Famous New Media Artist Jeremy Bailey Answers FADs Questions





1 Who are You ?
I’m Famous New Media Artist Jeremy Bailey! I was born in Toronto Canada and live and work there now with my wife Kristen.

2 If you weren’t an artist, what else would you be?
I’m actually a creative director at a software company too! I manage and inspire a team of designers most days from 10-6. I like wearing two hats, they both inform each other.

3. Can you tell us more about your work and what are the main ideas you would like to express?Absolutely. I actually went to school for video art, for as long as I can remember I’ve been obsessed by two things: computers and video. From very early on I’ve been interested in the ways in which technology affects creativity. Video art exists literally because of a consumer electronics product called the Sony portapak that came out in 1969. It spawned a decade of art that typically starred artists talking at the camera (performance for the camera). It was the first time that you could get your face on tv! Artists were really reflective about this, they treated the camera like mirror, and sometimes even watched themselves as they recorded their videos.

I started making “narcissistic” videos a bit like these in the early 2000s, but I was interested in the computer as a camera and how it changed ideas established in the 1970s.

First of all I should mention that around this time YouTube came out and people were talking at the camera again!

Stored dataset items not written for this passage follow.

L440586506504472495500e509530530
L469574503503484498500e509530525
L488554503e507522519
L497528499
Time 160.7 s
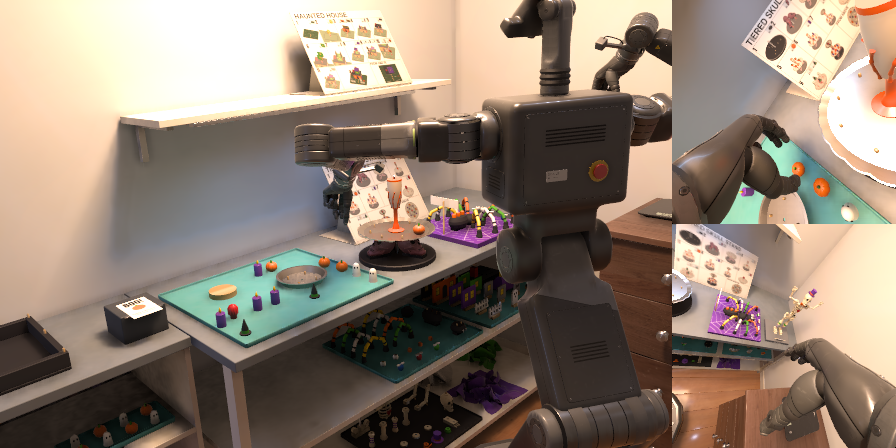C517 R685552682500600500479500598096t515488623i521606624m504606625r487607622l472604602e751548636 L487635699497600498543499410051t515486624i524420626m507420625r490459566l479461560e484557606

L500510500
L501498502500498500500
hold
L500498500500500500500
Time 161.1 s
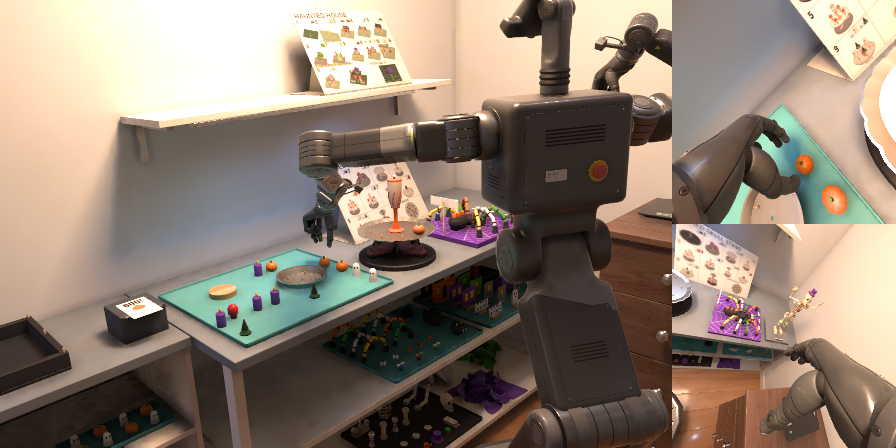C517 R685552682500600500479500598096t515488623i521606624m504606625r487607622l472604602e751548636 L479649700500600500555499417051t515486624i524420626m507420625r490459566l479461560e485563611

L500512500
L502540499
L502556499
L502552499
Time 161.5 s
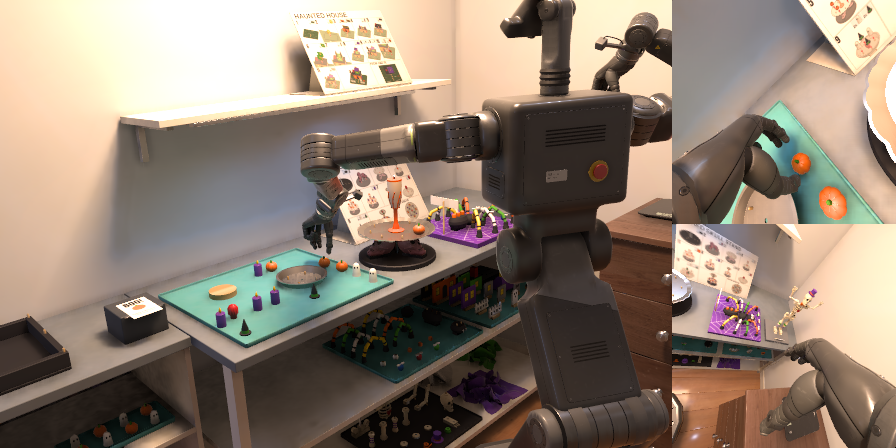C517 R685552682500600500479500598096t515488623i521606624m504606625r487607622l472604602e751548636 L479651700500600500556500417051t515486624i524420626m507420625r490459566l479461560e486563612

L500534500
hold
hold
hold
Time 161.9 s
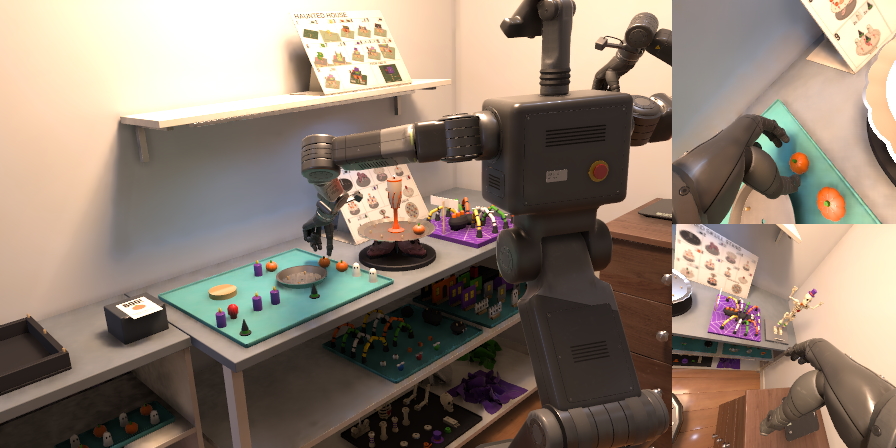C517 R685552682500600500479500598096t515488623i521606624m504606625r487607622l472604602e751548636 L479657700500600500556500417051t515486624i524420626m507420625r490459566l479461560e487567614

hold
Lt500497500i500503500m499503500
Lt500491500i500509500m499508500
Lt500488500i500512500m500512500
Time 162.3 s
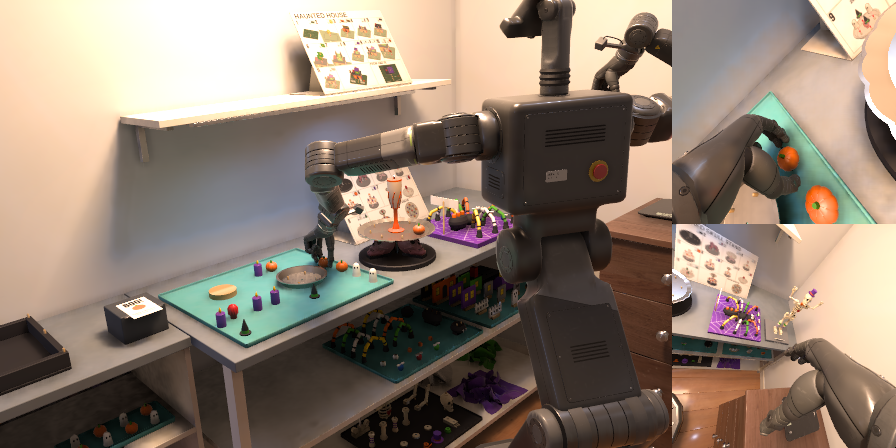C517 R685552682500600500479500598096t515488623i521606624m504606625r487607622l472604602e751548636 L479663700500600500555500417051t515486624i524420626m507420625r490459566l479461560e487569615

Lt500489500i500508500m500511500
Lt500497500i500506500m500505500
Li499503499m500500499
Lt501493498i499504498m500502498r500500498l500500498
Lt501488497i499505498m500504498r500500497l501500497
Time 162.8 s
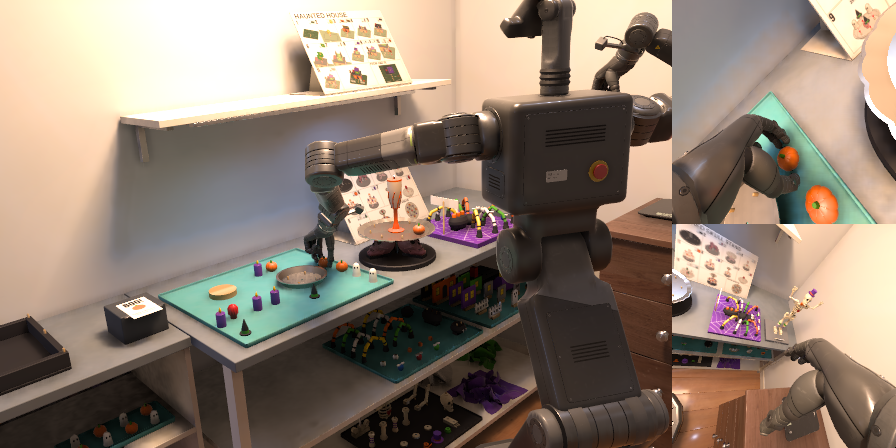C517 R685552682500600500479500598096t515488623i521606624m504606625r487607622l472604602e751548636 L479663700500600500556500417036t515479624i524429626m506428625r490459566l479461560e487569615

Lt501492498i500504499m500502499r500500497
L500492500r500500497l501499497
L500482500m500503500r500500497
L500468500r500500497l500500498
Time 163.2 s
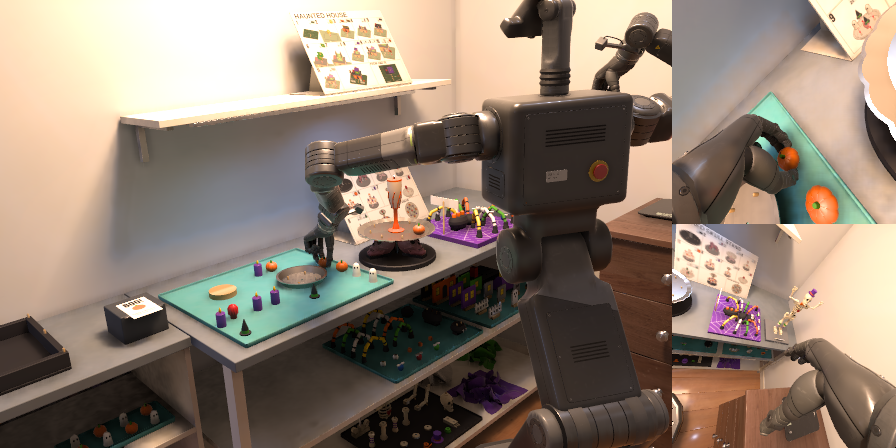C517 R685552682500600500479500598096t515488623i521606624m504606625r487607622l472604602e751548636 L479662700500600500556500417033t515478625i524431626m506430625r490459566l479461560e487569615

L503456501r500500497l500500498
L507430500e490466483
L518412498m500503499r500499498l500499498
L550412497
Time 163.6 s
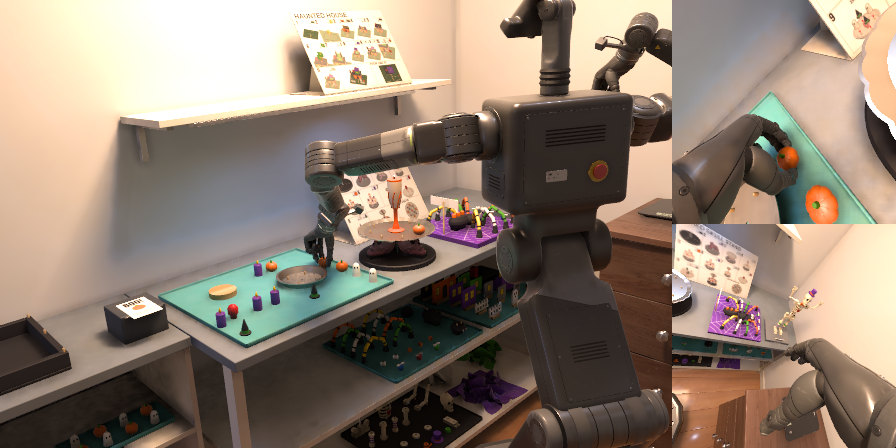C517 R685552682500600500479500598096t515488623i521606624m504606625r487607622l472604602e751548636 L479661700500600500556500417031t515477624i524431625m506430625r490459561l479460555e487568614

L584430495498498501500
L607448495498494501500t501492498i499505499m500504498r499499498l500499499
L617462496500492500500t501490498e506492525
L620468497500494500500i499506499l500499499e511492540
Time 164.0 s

But they were doing other things, some of them were showing you how to use photoshop, others were showing off their 3d rendering skills, and a particular group of new media artists that interested me were showing off what they could do with software they had written and what later became known as augmented reality; the combination of computer vision and sound and 3d graphics rendered directly over a scene or a person in real time. These videos seemed like the literal next level of video art and the aesthetics of narcissism.

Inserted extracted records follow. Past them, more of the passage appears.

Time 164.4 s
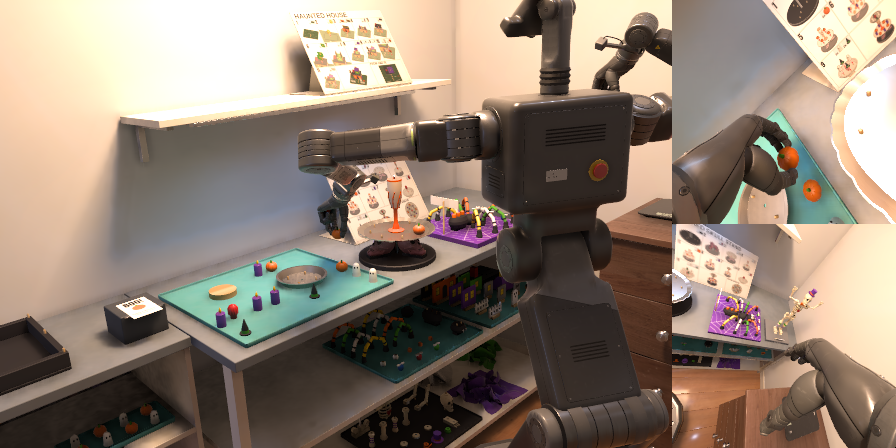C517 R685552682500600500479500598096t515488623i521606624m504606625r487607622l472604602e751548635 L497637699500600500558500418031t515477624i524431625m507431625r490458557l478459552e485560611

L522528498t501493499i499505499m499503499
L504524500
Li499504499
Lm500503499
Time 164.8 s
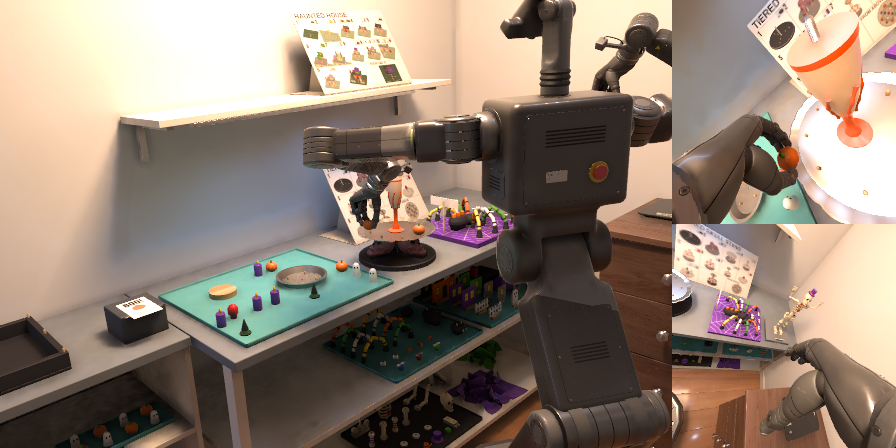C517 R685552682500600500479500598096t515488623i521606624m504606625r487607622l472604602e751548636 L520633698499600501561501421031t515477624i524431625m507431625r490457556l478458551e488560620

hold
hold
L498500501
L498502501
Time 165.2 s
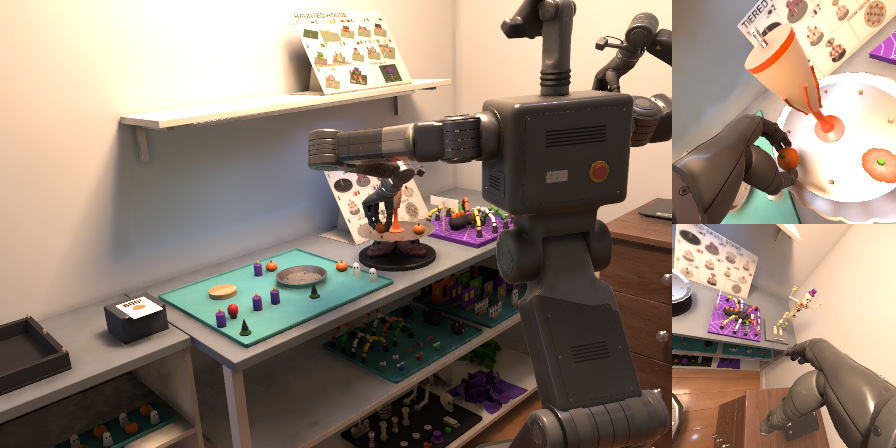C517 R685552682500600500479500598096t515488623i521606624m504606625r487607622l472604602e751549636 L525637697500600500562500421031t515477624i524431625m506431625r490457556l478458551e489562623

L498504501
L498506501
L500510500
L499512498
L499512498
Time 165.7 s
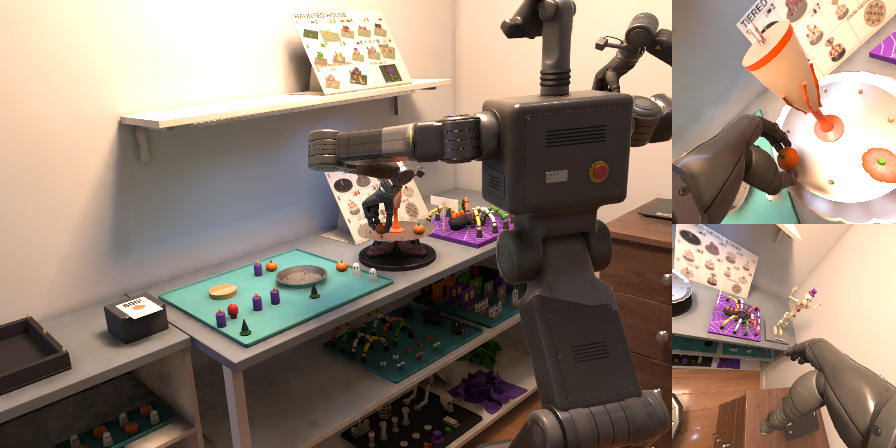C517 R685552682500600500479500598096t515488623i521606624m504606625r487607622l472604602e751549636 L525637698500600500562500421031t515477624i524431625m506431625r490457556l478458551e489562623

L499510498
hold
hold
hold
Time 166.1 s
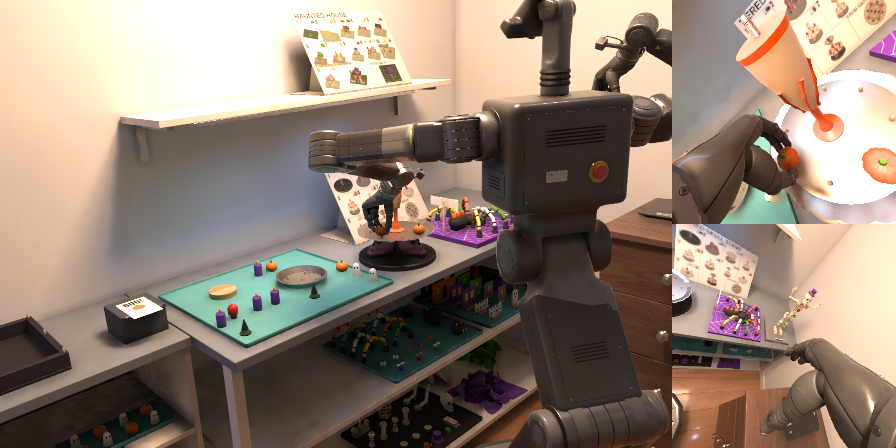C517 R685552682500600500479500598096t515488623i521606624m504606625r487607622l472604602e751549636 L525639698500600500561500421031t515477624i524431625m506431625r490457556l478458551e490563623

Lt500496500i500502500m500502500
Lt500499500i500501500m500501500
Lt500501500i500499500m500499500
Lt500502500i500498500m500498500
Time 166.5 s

But what else stood out to me is how in the men in these videos let the technology do all the talking, and they existed as a sort of zombie body for the software demo: Watch this video – the artist was invisible. This was the opposite of the post modern persona driven video art of the 1970s. From this realization I developed an alter ego named Famous New Media Artist Jeremy Bailey, to make the artist visible again, and began solving the worlds problems with augmented reality in videos I posted on YouTube. My persona is actually based on a combination of a younger version of myself and many of the stereotypical new media artist I mentioned above. He is very naive because he thinks technology can solve most problems, and his solutions are often absurd, but despite everything he’s full of hope for the future.

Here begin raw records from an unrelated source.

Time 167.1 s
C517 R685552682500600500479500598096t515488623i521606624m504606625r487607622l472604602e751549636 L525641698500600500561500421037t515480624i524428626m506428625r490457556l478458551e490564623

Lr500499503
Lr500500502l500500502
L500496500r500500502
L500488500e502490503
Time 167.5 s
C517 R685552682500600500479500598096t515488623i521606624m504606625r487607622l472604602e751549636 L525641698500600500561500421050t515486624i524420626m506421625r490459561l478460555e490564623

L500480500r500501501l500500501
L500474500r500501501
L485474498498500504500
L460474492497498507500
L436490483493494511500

4. How do you start the process of making work?
All of my work is created as a performance in character as famous new media artist Jeremy Bailey. Jeremy designs creative solutions with technology to solve problems he discovers in whatever context he’s invited to participate in. When performing the act of artist process I actually use a product design philosophy I honed at the software company I work for very similar to Ideo’s comcept of design thinking. It begins with empathy for the user, usually this means doing lots of interviews with a curator or with people in a place where I’m planning to make work. I then design a problem statement and from that I ideate several solutions. The final artwork is usually a prototype that I demonstrate for an audience, usually live, but sometimes just a video.

5. Isn’t Canada really boring ?
Yes a bit, and it’s cold, but because of this people make a lot of work and a lot of exciting things do actually happen behind closed doors.

6. Is there an art ‘scene’ in Canada ?
Of course, it’s huge, we have more public funding for the arts per capita than almost any country in the world. The only problem is there aren’t very large audiences (canada has a small population that is very spread out and very little public art education ironically) so artists like myself eventually find that they have to go out looking for opportunities internationally.

7. Name 3 artists that have inspired your work?
I have 4…Colin Campbell(Canadian video performance artist and my first art professor in university), Nam June Paik (first ever new media artist – Korean), David Rokeby (Canadian new media artist), Alex Bag (her Fall 95 series of videos).


8. Is New Media your medium ? Or is it more than that ?
I refer to new media in my title to ground the work in an aesthetic critique. However my medium is actually closer to performance because when I make a work of art I make it in character, so the process itself is a performance. That said, my persona is a famous new media artist so he sincerely tries to make what he thinks is good new media art.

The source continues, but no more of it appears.